La mayoría de los mortinatos no reciben una partida de nacimiento ni son registrados. Mejorar los sistemas de notificación de nacimientos y muertes neonatales es una cuestión de derechos humanos y un requisito previo para reducir las muertes prenatales. Además, es necesario fortalecer los sistemas ordinarios de información sanitaria para reflejar y notificar con precisión las muertes prenatales a fin de supervisar y mejorar la calidad de la atención.

Consideraciones Especiales

¿Qué pasa después de diagnosticar un feto muerto?
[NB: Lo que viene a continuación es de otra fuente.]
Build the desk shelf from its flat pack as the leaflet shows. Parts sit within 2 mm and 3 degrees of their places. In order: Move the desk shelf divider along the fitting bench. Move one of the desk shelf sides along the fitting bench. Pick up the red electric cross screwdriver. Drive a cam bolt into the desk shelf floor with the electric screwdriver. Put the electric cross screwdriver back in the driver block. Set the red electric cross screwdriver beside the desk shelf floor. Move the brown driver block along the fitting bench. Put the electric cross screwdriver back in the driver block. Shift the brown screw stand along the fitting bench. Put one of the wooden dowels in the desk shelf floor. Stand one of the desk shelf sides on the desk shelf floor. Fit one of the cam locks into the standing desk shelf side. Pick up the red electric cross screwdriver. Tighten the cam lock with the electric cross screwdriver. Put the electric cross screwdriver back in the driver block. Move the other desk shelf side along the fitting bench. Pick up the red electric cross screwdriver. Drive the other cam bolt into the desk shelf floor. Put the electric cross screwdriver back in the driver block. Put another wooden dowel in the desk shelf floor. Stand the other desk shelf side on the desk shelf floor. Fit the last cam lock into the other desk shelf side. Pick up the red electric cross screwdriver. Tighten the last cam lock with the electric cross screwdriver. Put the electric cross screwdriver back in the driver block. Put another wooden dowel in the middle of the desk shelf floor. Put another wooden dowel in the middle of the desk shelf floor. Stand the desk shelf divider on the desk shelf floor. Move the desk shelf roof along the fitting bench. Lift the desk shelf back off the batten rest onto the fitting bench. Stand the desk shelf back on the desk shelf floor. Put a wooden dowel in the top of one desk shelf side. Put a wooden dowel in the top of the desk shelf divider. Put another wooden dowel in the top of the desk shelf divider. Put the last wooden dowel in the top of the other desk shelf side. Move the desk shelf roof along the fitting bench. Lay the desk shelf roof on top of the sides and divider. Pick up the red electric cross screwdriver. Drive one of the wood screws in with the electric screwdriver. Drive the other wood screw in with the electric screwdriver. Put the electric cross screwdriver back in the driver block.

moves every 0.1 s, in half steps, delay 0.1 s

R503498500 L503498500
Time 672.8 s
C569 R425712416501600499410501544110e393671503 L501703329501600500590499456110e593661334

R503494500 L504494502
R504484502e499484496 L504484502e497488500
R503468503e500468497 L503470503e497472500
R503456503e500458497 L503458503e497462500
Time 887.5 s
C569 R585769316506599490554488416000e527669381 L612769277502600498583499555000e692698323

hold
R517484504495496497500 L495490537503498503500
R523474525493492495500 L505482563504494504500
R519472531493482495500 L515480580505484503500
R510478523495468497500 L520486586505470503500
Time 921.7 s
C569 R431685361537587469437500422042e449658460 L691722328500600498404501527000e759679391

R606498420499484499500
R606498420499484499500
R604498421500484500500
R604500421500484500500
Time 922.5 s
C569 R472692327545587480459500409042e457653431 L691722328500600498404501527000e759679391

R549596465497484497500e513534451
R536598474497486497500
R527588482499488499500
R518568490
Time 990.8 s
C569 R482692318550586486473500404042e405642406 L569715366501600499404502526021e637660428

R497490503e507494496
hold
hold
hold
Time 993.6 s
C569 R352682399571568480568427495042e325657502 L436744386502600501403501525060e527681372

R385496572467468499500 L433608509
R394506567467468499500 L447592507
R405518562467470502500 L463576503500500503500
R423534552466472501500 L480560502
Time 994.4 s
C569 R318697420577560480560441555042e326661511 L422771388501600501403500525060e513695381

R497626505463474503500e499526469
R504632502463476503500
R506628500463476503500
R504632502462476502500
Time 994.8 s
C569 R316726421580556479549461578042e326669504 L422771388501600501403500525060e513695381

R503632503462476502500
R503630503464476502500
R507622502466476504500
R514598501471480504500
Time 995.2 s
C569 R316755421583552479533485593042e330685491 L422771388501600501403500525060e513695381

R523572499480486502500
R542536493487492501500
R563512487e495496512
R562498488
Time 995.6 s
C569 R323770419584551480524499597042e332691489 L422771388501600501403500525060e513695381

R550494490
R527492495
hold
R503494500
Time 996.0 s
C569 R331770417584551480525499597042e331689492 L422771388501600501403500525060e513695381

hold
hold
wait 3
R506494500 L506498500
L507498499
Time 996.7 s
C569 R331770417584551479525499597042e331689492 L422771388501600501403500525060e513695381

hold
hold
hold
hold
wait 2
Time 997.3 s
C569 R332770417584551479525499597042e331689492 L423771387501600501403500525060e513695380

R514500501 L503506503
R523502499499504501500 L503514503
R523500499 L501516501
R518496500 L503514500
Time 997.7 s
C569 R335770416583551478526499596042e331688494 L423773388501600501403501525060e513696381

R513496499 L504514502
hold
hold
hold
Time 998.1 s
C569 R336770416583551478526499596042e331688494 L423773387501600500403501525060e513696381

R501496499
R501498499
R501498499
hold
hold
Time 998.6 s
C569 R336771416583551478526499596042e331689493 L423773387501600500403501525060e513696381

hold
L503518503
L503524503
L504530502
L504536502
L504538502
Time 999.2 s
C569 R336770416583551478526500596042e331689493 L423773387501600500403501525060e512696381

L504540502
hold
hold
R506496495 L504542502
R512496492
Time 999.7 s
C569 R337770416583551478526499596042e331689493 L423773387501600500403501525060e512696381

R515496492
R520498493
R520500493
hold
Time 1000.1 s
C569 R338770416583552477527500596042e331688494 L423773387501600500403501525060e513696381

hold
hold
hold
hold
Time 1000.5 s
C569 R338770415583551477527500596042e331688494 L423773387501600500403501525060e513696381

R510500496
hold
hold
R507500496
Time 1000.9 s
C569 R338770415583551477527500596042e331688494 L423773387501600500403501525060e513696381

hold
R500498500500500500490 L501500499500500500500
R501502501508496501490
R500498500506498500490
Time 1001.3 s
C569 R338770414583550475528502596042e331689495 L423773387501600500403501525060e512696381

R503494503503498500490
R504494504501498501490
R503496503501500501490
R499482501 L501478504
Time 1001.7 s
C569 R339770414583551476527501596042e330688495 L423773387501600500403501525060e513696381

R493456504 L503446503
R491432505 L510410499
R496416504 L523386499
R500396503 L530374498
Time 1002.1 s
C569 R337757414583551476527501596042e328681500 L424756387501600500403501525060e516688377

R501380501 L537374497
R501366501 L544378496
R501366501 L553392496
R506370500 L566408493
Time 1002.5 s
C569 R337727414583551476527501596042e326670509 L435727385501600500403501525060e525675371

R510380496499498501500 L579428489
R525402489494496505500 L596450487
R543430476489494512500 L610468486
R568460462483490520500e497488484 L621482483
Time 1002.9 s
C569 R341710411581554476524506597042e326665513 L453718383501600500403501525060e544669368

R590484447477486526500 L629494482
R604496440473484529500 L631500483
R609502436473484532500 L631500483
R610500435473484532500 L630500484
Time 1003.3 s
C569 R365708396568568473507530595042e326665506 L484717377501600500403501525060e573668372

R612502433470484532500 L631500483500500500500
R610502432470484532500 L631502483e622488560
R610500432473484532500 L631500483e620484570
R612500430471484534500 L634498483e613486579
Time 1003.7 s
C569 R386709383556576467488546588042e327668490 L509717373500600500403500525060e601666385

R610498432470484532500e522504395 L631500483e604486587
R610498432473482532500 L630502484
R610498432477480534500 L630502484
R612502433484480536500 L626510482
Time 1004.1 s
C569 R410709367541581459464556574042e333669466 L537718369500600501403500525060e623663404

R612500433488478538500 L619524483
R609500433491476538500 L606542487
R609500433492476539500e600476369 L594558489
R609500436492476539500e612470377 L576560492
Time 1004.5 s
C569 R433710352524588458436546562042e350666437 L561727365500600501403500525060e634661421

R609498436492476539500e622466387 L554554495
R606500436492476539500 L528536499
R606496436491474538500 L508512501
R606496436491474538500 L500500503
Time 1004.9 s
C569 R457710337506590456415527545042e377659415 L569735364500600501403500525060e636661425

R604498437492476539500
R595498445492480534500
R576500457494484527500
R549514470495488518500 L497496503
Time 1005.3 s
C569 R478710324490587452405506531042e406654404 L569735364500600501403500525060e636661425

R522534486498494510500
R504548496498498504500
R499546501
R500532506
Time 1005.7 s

Es posible expulsar de manera espontánea el bebé en un parto prematuro pasadas 2 o 3 semanas de la muerte fetal. No obstante, es recomendable inducir el trabajo de parto con el objetivo de evitar posibles complicaciones en la madre como, por ejemplo, una hemorragia o infección. Además, la retención de un feto muerto después del diagnóstico puede llevar a causar más problemas emocionales en los padres.

¿Me puede pasar algo si tengo un bebé muerto en el vientre?

Si hay rotura de las membranas del saco gestacional, puede tener lugar una infección bacteriana que acabe en complicaciones mayores. En función de cuál sea la causa, también es posible que haya un problema en la sangre de la madre (coagulopatía) o tener grandes hemorragias. Por tanto, lo primero que hará el médico es evaluar la situación médica de la gestante y, a continuación, tomar la decisión más adecuada para extraer el feto.

¿Qué pasa cuando muere uno de los gemelos en el útero?

En primer lugar, hay que valorar la situación y actuar de manera que el otro bebé no corra peligro. Todo depende del tiempo de embarazo y de si los gemelos comparten o no la placenta. En principio, no es recomendable inducir el parto a no ser que sea estrictamente necesario. Si aún es muy pronto para dar a luz, lo mejor es seguir con la gestación para que el bebé vivo tenga más tiempo y pueda desarrollarse bien. Cuando sea el momento, nacerán ambos bebés al mismo tiempo.